Sans doute, sans doute... Typiquement la réponse qui le fait planer (le doute) ainsi le fils à Nicole ne viendrait pas tailler la bavette avec un éminent chimiste (je passe la rime en - miste, ben quoi me suis fait avoir et je suis mal vissée aujourd'hui)

chri a dit…

@ M Mal vissée? C'est à dire?

M a dit…

Lunée, vissée, pied gauche, chafouine, OU comme une ampoule qui le serait : pas une lumière (pour tout croire skiditici)comme on veut ! :-))

chri a dit…

@ M Il faut dire que j'ai fait beaucoup pour que ce soit lu tel que! A part le vraiment de la fin il n'y a que des fausses pistes!

Brigitte a dit…

Tu as bien raison de profiter de ce cadre quasi idyllique ...
j'espère que tu as bien fait les analyses de l'eau !!!

Tilia a dit…

Des fausses pistes ? oui, bien sûr. N'empêche, celle de la piscine panoramique a bien failli marcher :-)
Vérifications faites, ce n'est ni celle des Bories, ni celle de la Bastide.
L'idée étant séduisante, ce genre de piscine panoramique existe sans doute ailleurs en Provence.. si ce n'est actuellement, ce sera sûrement dans le futur !

chri a dit…

@ Tilia La piscine de la Bastide de Gordes aurait été refaite cet hiver et c'est comme je l'ai décrite qu'elle aurait dû être repensée...

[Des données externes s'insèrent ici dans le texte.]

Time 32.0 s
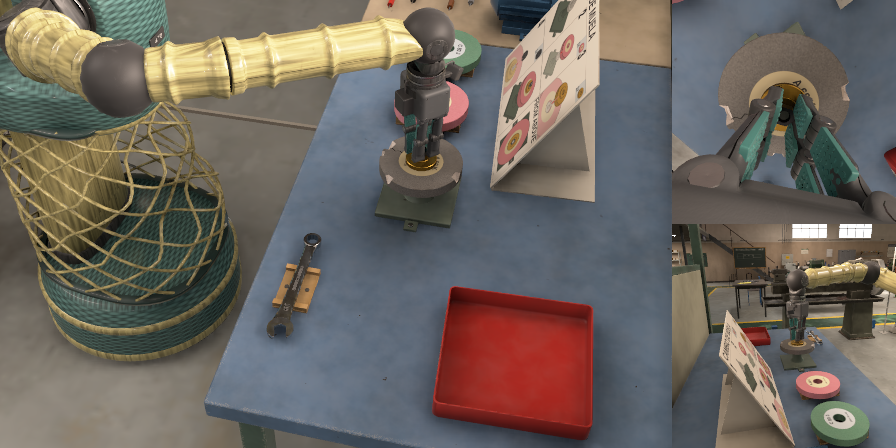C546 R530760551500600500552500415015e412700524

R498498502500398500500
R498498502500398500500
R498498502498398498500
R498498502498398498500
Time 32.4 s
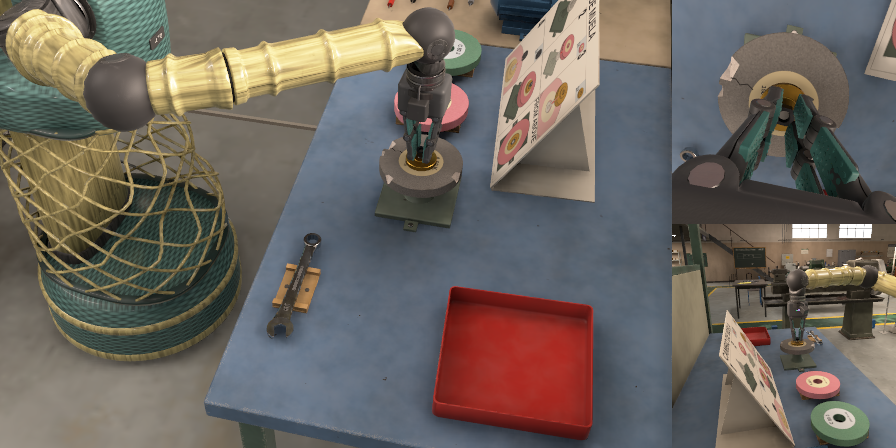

@ Brigitte Oui, les analyses sont forcément impeccables, comme toujours dans ce genre d'endroit. On imagine assez mal une piscine de ce calibre un peu sale...

Xavier O. a dit…

Ce qui m'inquiète surtout dans cette histoire, c'est quand même de savoir si "all work and no play make Jack a dull boy" et aussi peut-être est-ce que la qualité de l'eau était à son goût?

chri a dit…

@ Xavier Oh oh On connait son Shining sur le bout des doigts! Je crois surtout que Jack N. est quelqu'un qui, dans le fond n'aime vraiment pas l'eau...

véronique a dit…

non ! pour de vrai pour avez papoté avec LUI ? vous lui avez serré la main ? j'y crois pas .. l'idée que j'ai de lui est plutôt sympa et vous confirmez tout ça ..
c'était une bonne journée en somme !

chri a dit…

@ Véronique Vous n'avez pas lu les commentaires, alors...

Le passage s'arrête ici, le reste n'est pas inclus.